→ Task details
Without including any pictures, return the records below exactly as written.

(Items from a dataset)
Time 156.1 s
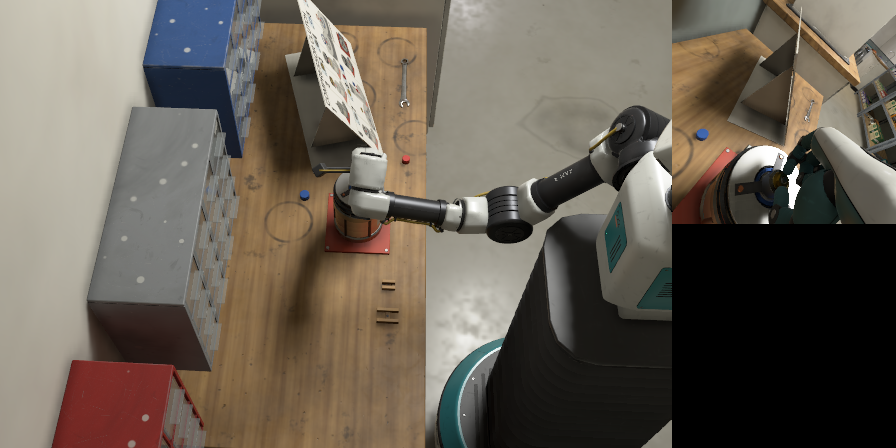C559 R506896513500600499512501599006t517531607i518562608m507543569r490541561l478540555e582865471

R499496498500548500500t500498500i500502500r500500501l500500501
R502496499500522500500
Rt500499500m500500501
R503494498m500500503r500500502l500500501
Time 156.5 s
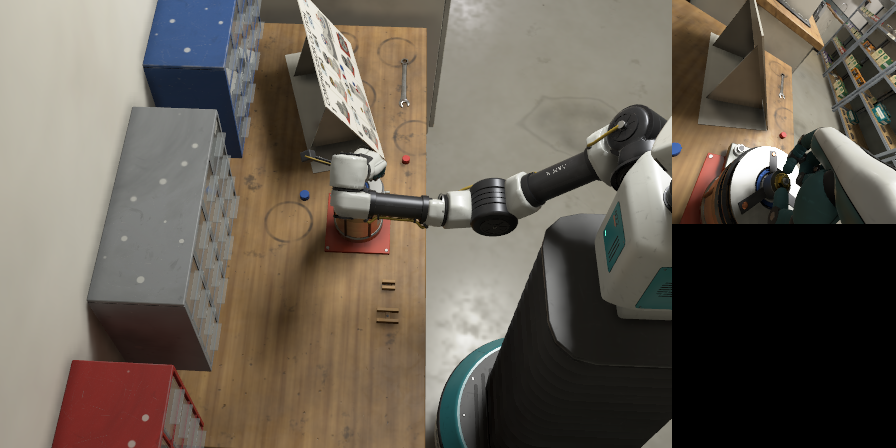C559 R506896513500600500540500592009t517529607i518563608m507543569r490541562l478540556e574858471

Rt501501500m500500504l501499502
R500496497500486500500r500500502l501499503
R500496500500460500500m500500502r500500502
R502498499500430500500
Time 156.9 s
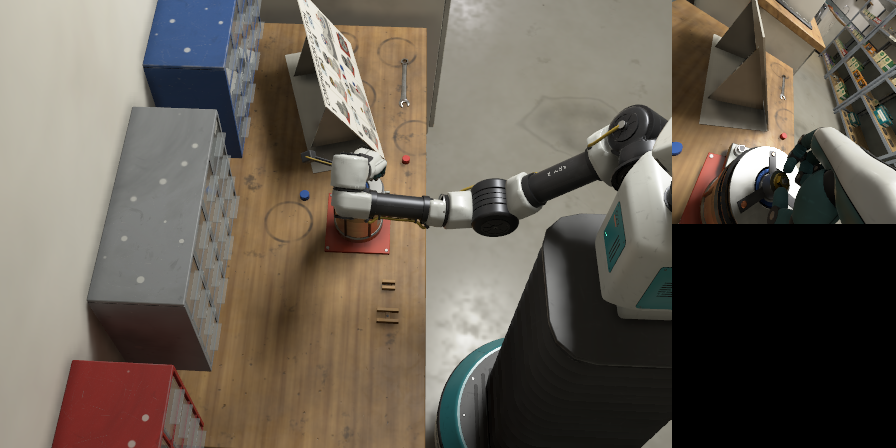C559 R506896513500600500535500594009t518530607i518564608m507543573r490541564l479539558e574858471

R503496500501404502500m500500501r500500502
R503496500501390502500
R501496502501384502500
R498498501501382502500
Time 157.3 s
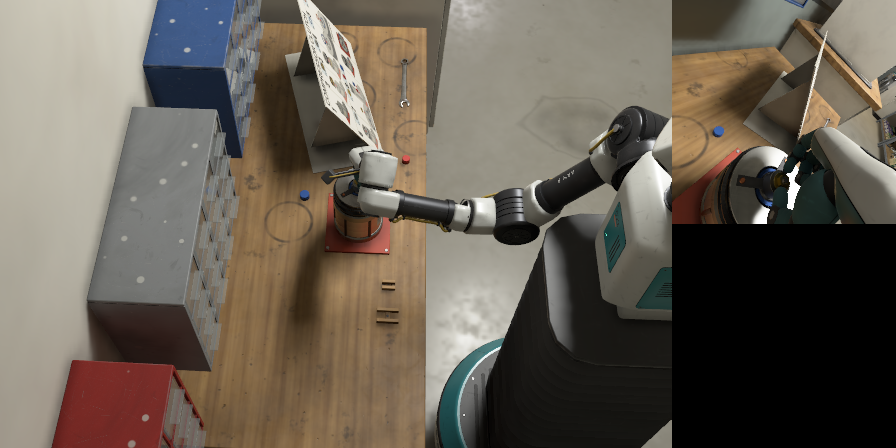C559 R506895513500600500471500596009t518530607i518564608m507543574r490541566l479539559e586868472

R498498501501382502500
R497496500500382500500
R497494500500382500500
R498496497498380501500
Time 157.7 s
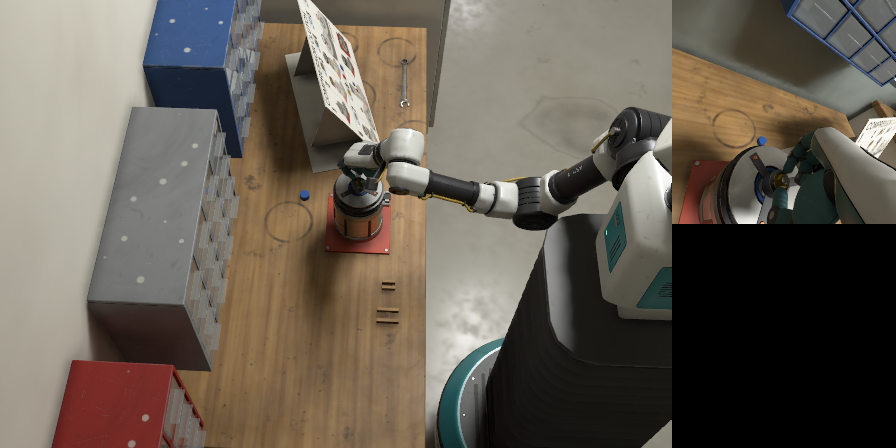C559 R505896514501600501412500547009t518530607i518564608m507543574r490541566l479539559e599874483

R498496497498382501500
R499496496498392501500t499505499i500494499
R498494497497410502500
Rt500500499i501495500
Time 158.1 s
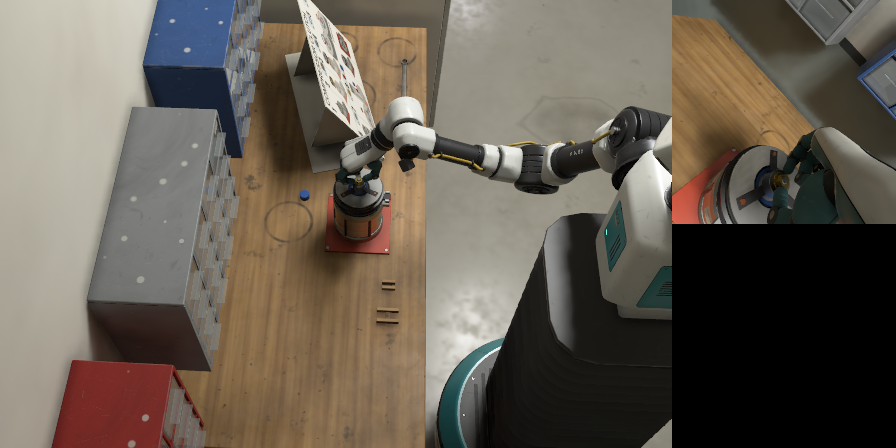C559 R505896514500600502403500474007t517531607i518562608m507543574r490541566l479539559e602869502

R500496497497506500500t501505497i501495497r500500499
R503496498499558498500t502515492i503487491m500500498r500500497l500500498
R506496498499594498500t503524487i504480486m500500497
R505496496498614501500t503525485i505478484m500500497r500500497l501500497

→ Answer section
Time 156.1 s
C559 R506896513500600499512501599006t517531607i518562608m507543569r490541561l478540555e582865471

R499496498500548500500t500498500i500502500r500500501l500500501
R502496499500522500500
Rt500499500m500500501
R503494498m500500503r500500502l500500501
Time 156.5 s
C559 R506896513500600500540500592009t517529607i518563608m507543569r490541562l478540556e574858471

Rt501501500m500500504l501499502
R500496497500486500500r500500502l501499503
R500496500500460500500m500500502r500500502
R502498499500430500500
Time 156.9 s
C559 R506896513500600500535500594009t518530607i518564608m507543573r490541564l479539558e574858471

R503496500501404502500m500500501r500500502
R503496500501390502500
R501496502501384502500
R498498501501382502500
Time 157.3 s
C559 R506895513500600500471500596009t518530607i518564608m507543574r490541566l479539559e586868472

R498498501501382502500
R497496500500382500500
R497494500500382500500
R498496497498380501500
Time 157.7 s
C559 R505896514501600501412500547009t518530607i518564608m507543574r490541566l479539559e599874483

R498496497498382501500
R499496496498392501500t499505499i500494499
R498494497497410502500
Rt500500499i501495500
Time 158.1 s
C559 R505896514500600502403500474007t517531607i518562608m507543574r490541566l479539559e602869502

R500496497497506500500t501505497i501495497r500500499
R503496498499558498500t502515492i503487491m500500498r500500497l500500498
R506496498499594498500t503524487i504480486m500500497
R505496496498614501500t503525485i505478484m500500497r500500497l501500497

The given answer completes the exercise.